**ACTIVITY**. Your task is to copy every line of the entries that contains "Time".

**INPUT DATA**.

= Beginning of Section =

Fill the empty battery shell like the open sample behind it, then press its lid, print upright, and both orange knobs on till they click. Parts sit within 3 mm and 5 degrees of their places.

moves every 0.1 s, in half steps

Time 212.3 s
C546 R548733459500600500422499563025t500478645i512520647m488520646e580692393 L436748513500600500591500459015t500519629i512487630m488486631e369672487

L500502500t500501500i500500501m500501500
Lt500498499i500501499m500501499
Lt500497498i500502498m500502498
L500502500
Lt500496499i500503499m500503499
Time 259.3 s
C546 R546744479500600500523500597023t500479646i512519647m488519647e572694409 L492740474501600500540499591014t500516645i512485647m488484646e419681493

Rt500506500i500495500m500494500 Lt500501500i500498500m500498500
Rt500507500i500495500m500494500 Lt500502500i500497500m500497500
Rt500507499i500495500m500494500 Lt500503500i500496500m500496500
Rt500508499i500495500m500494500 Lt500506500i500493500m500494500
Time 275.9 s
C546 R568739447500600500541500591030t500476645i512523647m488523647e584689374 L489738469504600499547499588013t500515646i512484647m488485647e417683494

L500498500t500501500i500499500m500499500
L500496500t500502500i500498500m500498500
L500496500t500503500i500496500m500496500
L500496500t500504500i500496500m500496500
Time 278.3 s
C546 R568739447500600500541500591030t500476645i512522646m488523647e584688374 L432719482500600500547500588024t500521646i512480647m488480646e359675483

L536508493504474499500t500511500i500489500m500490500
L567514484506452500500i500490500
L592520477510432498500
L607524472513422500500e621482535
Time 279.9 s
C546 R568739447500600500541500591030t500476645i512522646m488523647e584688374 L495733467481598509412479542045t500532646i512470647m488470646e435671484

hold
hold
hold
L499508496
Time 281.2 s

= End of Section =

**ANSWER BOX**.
Time 212.3 s
Time 259.3 s
Time 275.9 s
Time 278.3 s
Time 279.9 s
Time 281.2 s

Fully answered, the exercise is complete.